Bhagat Singh was born into a Sikh family in 1907 in Lyallpur district of Punjab Province in present day Pakistan.  


In 1919, while only 12 years old Bhagat Singh visited the site of Jallianwala Bagh massacre hours after thousands of unarmed people gathered at a public meeting had been killed.  


In 1923, Bhagat Singh joined the National College in Lahore, where he founded the Indian socialist youth organisation Naujawan Bharat Sabha - in 1926 inspired by Young Italy movement of Giuseppe Mazzini. 


Bhagat Singh joined the Hindustan Republican Association ( HRA ) which had prominent leaders like Chandrasekhar Azad, Ram Prasad Bismil and Ashfaqallah Khan. 


To avoid an arranged marriage he ran away from his hometown. In a letter he left behind he said - 

“ My life has been dedicated to the noblest cause, that of the freedom of the country. Therefore, there is no rest or worldly desire that can lure me now. “ 


In 1928 after Lala Lajpat Rai succumbed to injuries from lathicharge of British Police, for protesting against the Simon Commission,  Bhagat Singh and his Hindustan Socialist Republican Organisation (HSRA) vowed to avenge Lajpat Rai’s death.  


He along with his associates Shivram Rajguru, Sukhdev Thapar, and Chandrasekhar Azad planned your kill the SP James Scott who ordered the lathicharge. However, in a case of mistaken identity they shot and killed John P Saunders, an Assistant SP in 1928. 


Mahatma Gandhi condemned the violence but Jawaharlal Nehru wrote - 


“ Bhagat Singh did not become popular because of his act of terrorism but because he seemed to vindicate, for the moment, the honour of Lala Lajpat Rai, and through him of the nation. He became a symbol, the act was forgotten, the symbol remained, and within a few months each town and village of the Punjab, and to a lesser extent in the rest of northern India, resounded with his name. “ 


Further, Bhagat Singh wanted to inspire the revolt against the British.  The opportunity came in 1929. 

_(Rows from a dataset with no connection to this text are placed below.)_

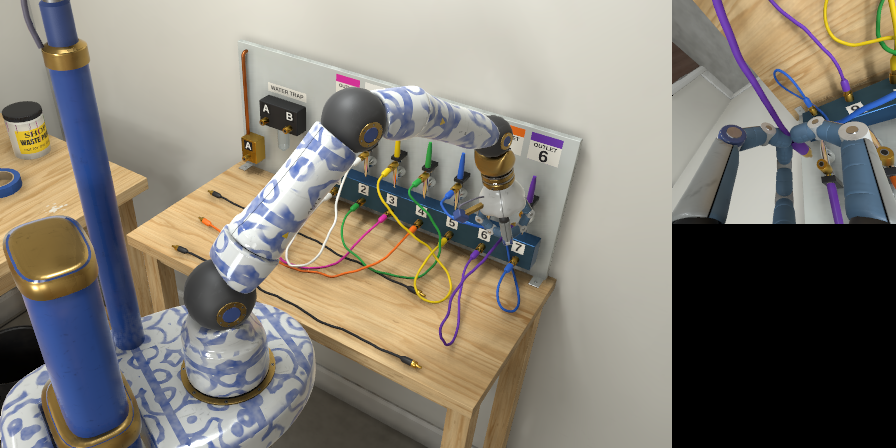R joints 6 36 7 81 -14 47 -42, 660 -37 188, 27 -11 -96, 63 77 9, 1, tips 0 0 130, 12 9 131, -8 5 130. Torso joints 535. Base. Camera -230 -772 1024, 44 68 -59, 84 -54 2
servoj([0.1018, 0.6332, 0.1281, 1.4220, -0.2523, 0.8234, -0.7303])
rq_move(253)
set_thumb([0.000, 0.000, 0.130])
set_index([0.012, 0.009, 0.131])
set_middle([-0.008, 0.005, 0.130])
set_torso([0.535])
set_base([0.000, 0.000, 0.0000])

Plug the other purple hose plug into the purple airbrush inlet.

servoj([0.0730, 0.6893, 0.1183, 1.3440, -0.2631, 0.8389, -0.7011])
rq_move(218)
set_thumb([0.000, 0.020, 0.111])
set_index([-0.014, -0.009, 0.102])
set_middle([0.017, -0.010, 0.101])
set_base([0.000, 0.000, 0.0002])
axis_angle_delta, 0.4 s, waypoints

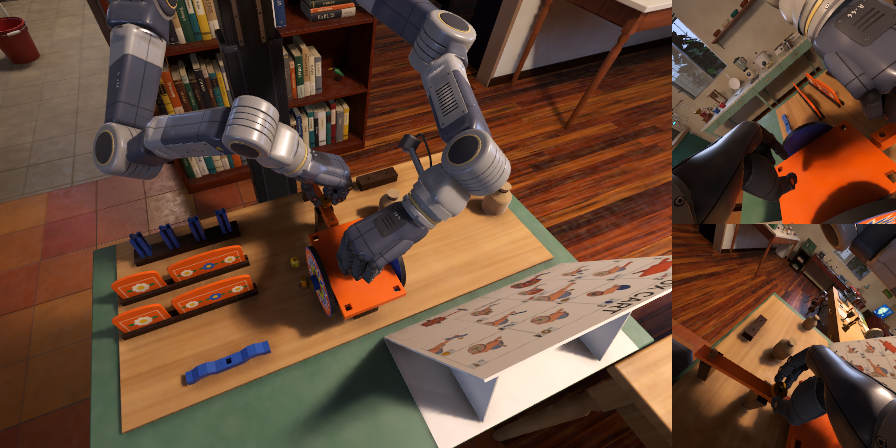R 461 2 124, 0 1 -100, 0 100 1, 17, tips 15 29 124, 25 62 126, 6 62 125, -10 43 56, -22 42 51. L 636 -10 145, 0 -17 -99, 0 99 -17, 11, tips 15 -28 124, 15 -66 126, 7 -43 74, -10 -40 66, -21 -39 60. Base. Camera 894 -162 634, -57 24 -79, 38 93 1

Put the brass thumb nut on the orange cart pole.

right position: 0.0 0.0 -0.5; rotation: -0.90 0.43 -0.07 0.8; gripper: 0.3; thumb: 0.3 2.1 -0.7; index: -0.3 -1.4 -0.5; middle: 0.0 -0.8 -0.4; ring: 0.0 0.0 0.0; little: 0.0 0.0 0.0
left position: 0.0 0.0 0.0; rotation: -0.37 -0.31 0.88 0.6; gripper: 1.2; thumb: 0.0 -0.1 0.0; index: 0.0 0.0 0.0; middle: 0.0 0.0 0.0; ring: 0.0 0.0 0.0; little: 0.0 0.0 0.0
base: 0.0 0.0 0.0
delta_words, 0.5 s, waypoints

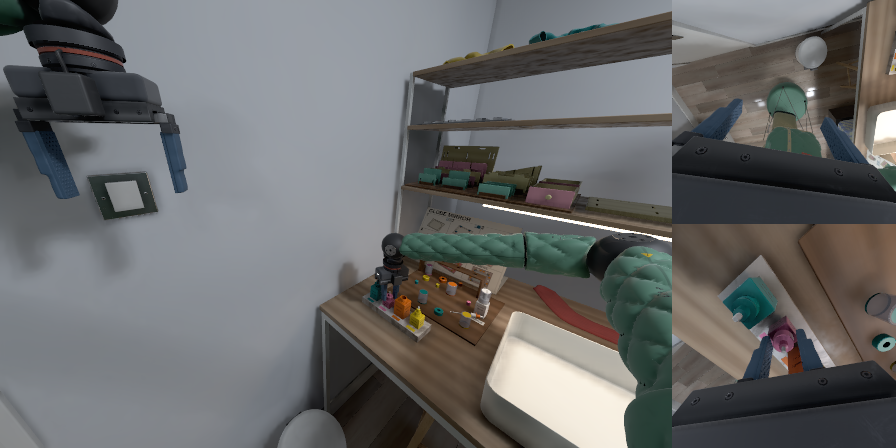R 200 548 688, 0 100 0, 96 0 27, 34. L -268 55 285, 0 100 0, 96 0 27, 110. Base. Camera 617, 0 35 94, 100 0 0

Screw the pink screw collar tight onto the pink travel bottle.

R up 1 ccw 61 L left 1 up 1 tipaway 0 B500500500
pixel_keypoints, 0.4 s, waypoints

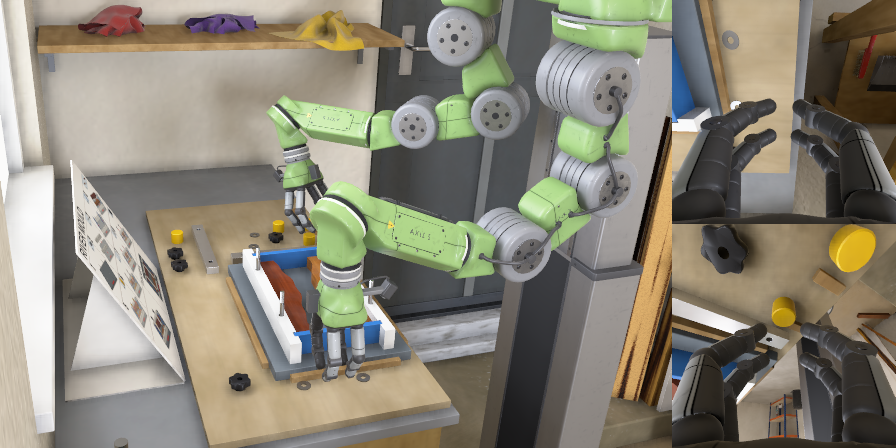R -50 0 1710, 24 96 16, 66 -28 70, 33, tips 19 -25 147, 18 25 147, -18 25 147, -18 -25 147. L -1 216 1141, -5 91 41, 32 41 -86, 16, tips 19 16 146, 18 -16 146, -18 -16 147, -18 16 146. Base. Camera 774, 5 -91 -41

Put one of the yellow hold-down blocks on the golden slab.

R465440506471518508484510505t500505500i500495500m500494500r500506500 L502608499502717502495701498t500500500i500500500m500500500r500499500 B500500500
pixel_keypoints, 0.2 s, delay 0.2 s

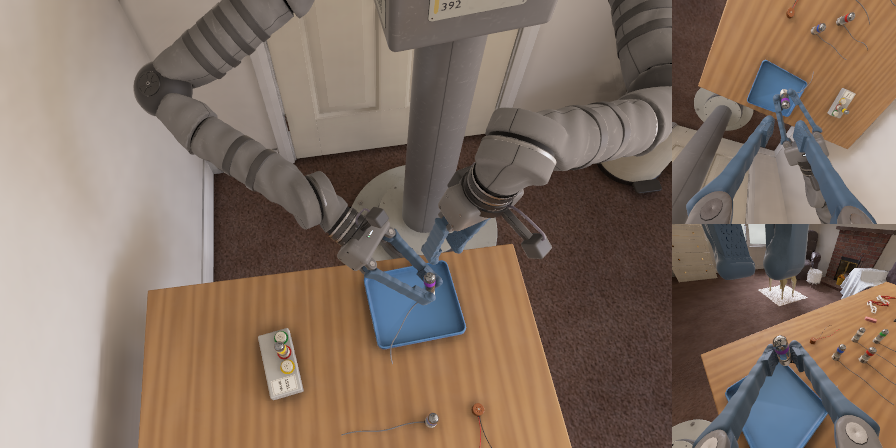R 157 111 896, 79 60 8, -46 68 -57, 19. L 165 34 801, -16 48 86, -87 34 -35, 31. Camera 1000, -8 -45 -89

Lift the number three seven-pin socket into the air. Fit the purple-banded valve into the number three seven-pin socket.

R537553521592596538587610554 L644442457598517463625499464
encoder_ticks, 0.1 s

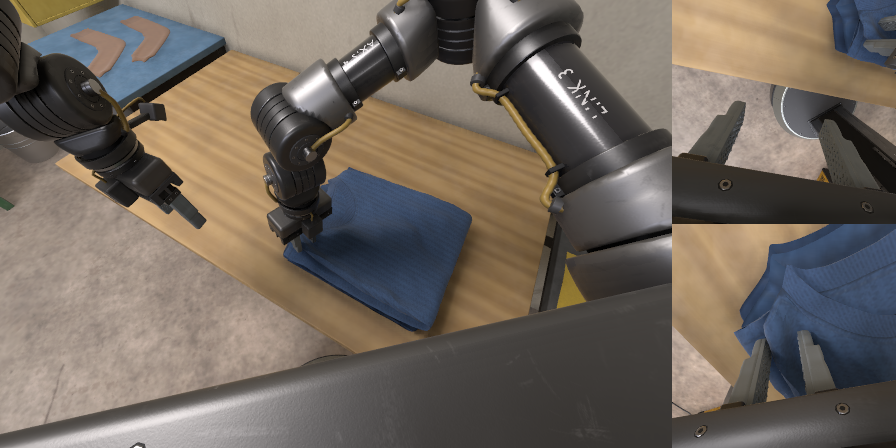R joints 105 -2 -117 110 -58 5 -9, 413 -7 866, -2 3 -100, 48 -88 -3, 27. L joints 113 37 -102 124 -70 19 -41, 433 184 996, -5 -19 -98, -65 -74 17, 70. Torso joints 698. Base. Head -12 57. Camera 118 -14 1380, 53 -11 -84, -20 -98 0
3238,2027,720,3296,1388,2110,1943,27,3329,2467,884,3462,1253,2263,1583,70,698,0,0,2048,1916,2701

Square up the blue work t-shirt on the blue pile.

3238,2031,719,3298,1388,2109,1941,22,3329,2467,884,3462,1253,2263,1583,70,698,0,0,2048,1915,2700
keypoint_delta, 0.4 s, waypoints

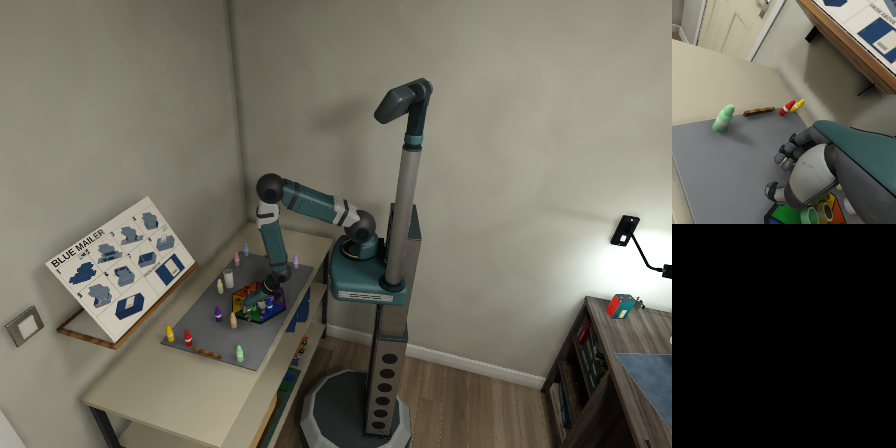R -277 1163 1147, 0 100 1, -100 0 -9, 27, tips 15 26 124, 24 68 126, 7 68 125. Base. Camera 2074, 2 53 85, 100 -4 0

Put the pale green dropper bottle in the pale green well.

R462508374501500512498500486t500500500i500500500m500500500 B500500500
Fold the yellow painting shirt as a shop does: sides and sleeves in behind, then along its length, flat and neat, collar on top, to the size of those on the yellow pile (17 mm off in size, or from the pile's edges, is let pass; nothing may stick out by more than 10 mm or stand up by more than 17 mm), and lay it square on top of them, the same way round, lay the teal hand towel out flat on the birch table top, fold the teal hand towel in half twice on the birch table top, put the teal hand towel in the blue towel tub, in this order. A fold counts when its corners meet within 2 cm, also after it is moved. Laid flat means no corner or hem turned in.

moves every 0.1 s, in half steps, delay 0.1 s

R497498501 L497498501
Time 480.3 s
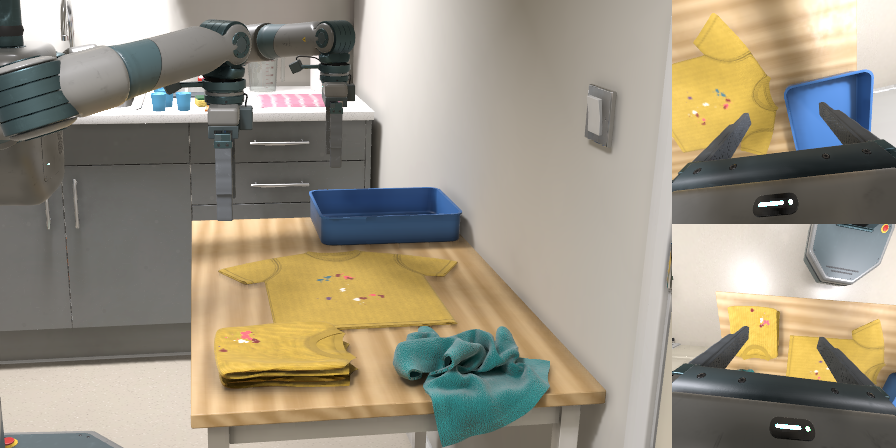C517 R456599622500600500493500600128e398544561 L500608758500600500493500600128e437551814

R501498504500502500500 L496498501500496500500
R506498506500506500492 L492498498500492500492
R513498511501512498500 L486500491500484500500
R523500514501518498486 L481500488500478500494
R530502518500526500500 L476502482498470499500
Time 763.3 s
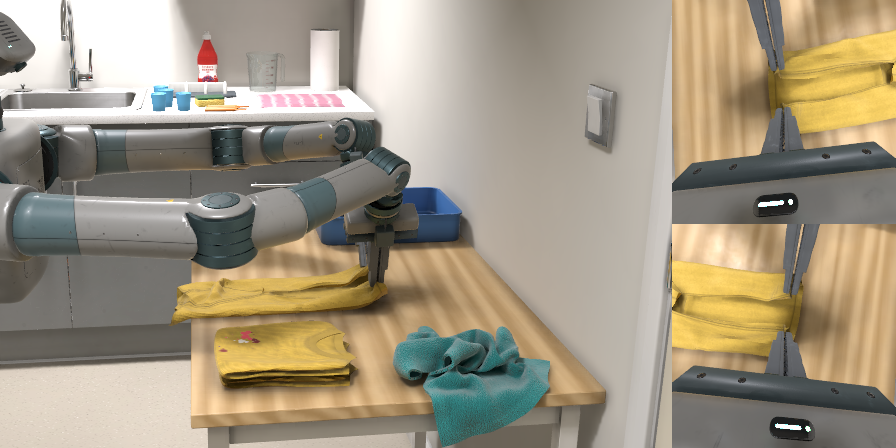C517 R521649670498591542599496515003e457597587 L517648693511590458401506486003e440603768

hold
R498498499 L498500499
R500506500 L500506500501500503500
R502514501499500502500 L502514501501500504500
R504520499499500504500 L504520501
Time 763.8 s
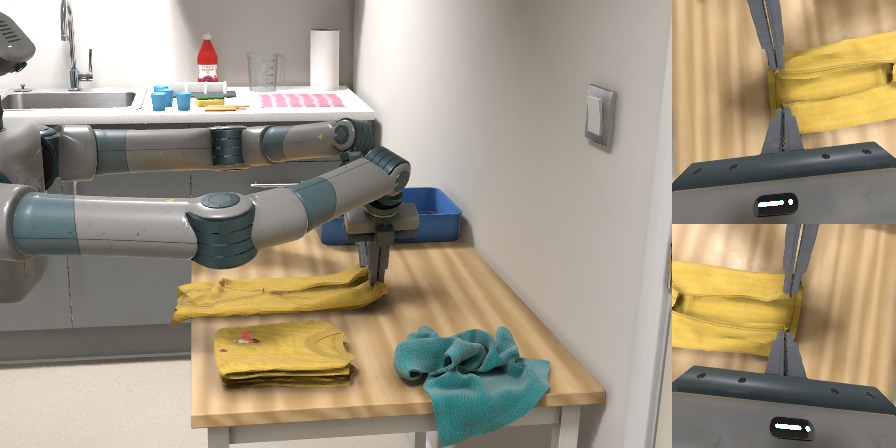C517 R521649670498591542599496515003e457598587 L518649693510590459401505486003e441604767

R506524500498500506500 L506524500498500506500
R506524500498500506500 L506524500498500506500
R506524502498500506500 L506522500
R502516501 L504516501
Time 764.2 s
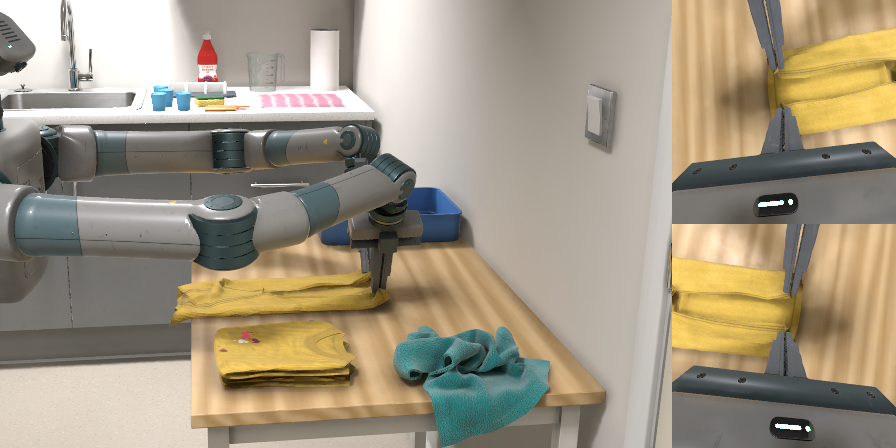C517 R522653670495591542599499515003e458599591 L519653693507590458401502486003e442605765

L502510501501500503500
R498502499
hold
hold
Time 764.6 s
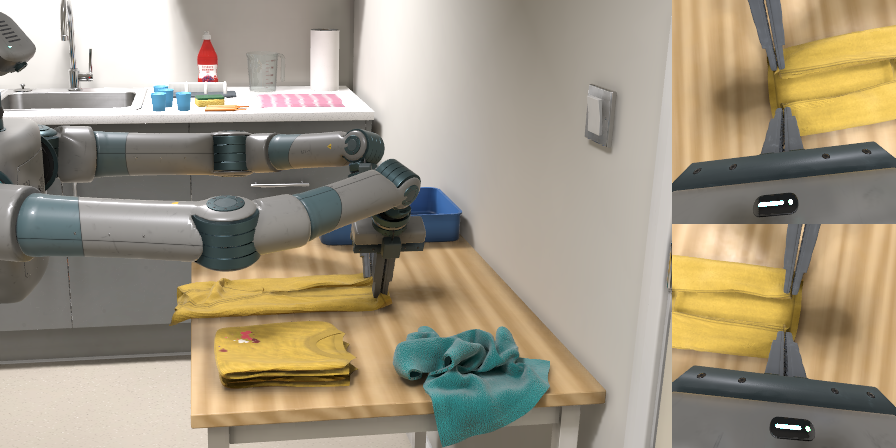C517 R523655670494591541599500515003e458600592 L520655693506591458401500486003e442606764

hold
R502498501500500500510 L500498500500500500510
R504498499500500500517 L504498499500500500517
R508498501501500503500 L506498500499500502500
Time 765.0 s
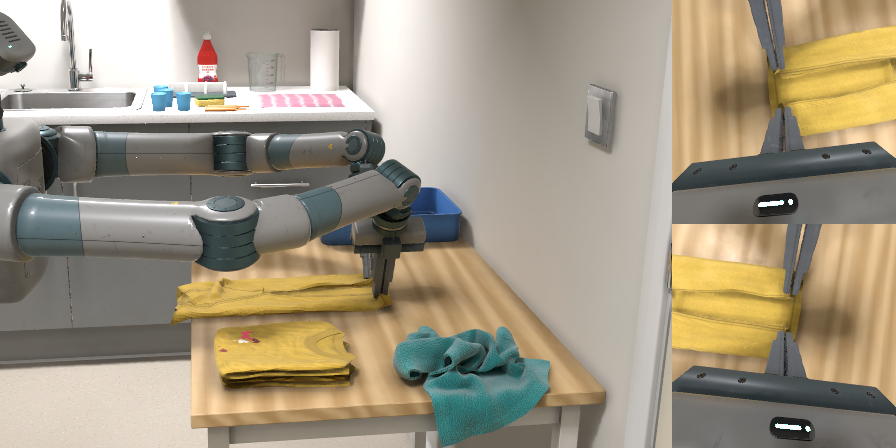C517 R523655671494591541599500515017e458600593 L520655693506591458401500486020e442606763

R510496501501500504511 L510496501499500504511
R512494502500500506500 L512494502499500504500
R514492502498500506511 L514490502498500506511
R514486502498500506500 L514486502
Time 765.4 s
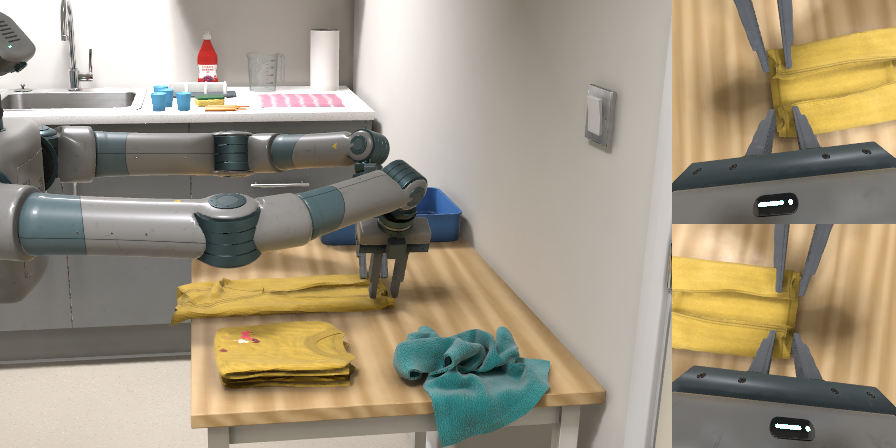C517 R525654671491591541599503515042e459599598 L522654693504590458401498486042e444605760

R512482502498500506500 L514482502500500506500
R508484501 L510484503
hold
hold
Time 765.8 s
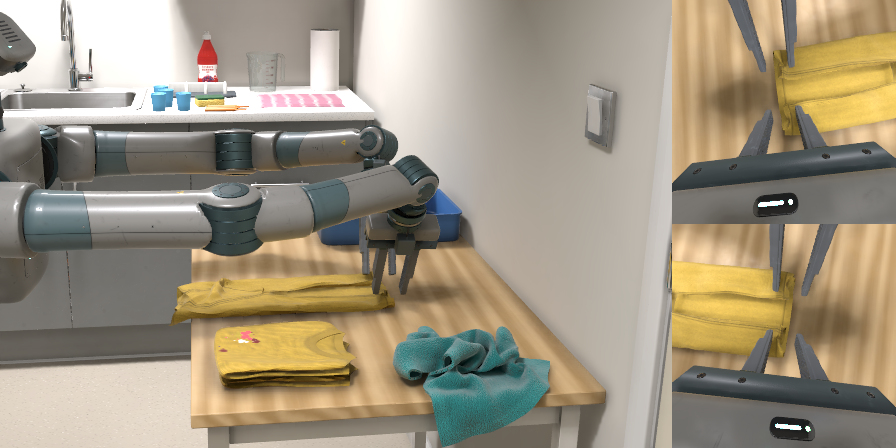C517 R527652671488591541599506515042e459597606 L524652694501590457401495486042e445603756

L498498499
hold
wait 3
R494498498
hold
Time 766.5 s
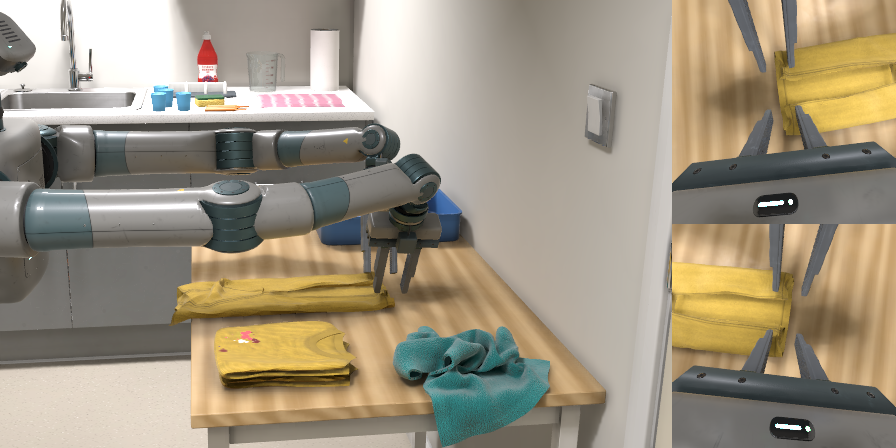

Bhagat Singh with Battukeshwar Dutt threw two bombs into the Central Legislative Assembly from its public gallery when it was in sesssion.  


They shouted the slogan ‘ Inquilab Zindabad’ and threw leaflets. They could have escaped jail but decided not to and were arrested.  


In the trial that followed, Bhagat Singh, Rajguru and Sukhdev were charged with Saunders murder. 


Bhagat Singh started a hunger strike in jail citing discrimination between British and Indian prisoners. The hunger strike inspired public support for Singh and his colleagues. 


Jawaharlal Nehru met Bhagat Singh and others on hunger strike and later wrote- 


“ I was very much pained to see the distress of the heroes. They have staked their lives in this struggle. They want that political prisoners should be treated as political prisoners. I am quite hopeful that their sacrifice would be crowned with success.”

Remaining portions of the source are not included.